Cybersecurity and US Infrastructure Agency (CISA) added Five Safety Disadvantages affecting Cisco, Hitachi Vantara, Microsoft Windows and Progress Whatsup Gold for their famous exploited vulnecs (Ship) A catalog based on evidence of active operation.
The list of vulnerabilities is the following –
- Cve-2013-20118 (CVSS assessment: 6.5) -Touity of teams of introduction to the online router RV Cisco Small Business Router, which allows authentication, remote attackers, receive privileges at the root level and access unauthorized data (unlikely due to routers)

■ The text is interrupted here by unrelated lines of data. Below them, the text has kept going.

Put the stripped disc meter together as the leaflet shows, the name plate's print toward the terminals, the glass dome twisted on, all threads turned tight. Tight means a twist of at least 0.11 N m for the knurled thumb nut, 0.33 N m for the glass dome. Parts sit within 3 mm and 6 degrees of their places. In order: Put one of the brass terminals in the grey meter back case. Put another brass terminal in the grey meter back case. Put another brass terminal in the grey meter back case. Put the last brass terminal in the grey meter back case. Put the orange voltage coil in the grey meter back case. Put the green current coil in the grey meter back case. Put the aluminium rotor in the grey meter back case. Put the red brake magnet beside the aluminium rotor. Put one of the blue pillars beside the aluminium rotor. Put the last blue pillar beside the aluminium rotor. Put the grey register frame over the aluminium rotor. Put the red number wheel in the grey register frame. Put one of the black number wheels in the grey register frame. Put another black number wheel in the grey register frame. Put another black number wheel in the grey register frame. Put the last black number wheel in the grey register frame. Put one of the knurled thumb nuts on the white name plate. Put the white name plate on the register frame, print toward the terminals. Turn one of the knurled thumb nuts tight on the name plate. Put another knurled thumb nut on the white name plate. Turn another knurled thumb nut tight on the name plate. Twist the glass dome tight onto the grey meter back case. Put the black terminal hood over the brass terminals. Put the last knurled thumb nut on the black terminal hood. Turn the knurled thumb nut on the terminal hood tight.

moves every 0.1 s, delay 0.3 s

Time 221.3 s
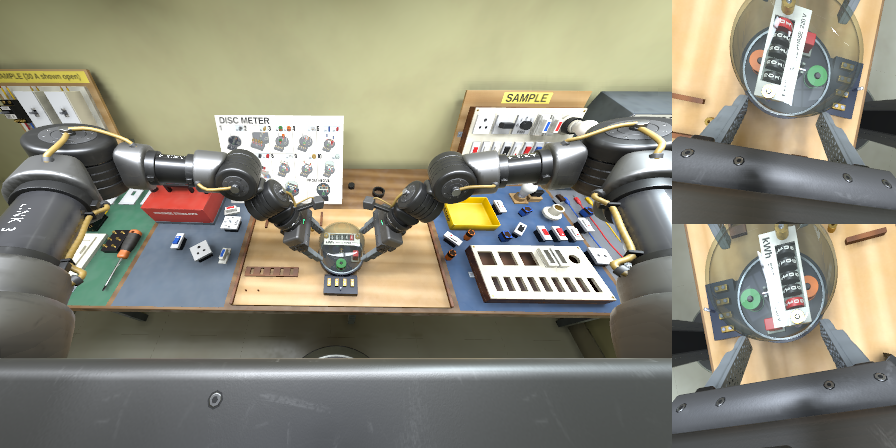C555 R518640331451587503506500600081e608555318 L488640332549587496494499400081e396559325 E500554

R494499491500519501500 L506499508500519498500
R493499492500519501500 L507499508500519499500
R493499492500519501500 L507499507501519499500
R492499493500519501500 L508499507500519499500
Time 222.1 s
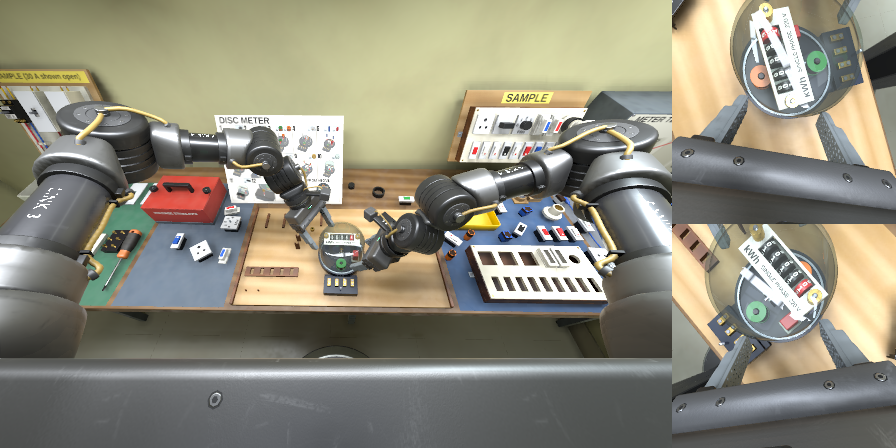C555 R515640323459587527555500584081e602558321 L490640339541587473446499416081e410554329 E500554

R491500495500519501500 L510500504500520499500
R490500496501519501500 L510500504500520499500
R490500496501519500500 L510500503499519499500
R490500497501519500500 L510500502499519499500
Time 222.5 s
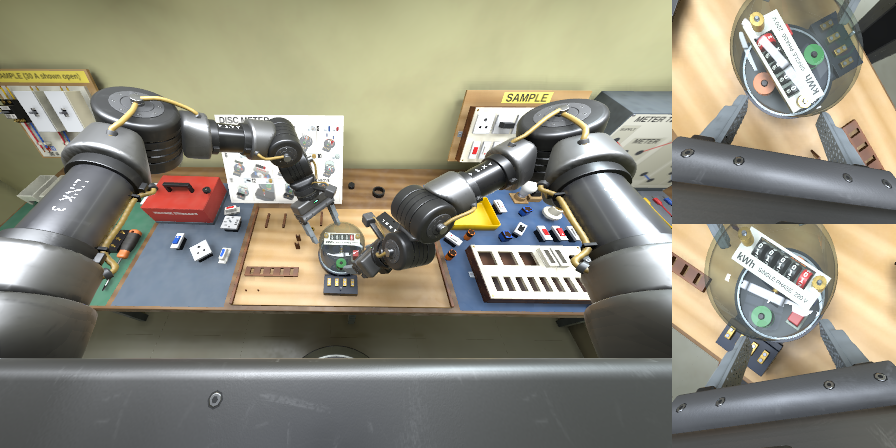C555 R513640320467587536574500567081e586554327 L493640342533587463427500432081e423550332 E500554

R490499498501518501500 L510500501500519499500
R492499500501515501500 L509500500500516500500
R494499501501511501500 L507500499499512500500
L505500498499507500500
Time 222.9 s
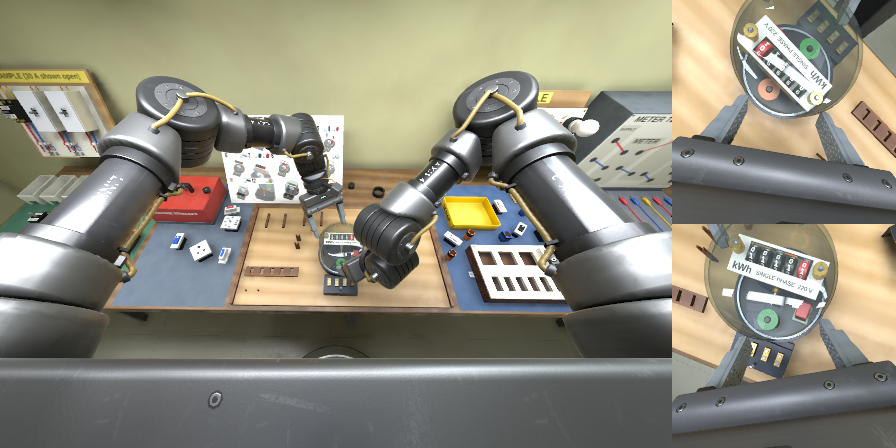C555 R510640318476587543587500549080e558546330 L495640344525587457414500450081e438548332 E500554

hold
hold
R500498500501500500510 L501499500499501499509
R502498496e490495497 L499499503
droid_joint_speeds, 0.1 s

- Cve-2022-43939 (CVSS assessment: 8.6) – vulnerability of the income vulnerability in Hitachi Vantara Pentaho Ba Server, resulting from non -canonical use
- Cve-2022-43769 (CVSS assessment: 8.8) – Vulnerability of special introduction into Hitachi Vantara Pentaho Ba Server, which allows the attacker to enter spring templates into the properties files, which allows to perform arbitrary execution of commands (fixed in August 2024 with versions 9.3.2 and 9.4.0.1)
- Cve-2018-8639 (CVSS assessment: 7.8) – Invalid resources or release vulnerability in Microsoft Windows Win32K, which allows local, valid escalation of privileges and launch of arbitrary code in the kernel mode (fixed in December 2018)
- Cve-2024-4885 (CVSS assessment: 9.8) – vulnerability of the path that goes through Whatsup Gold, which allows an unauthorized attacker to achieve a remote code (recorded in version 2023.3 in June 2024)
There is little reports on how some of the aforementioned shortcomings are armed in the wild, but the French Cybersecurity Company disclosed Last week, the threatening subjects abuse CVE-2013-20118 to redirect the routers in a botnet called Polaredge.
As for the CVE-2024-4885, the Shadowserver Foundation said he has observe Attempts to operate against the lack of August 1, 2024. Data from Greynoise show What as many as eight unique IPs from Hong Kong, Russia, Brazil, South Korea and UK are associated with malicious exploitation of vulnerability.
In light of the active exploitation, the Federal Civil Executive Agency (FCEB) is urged to apply the necessary mitigations by March 24, 2025 to ensure their networks.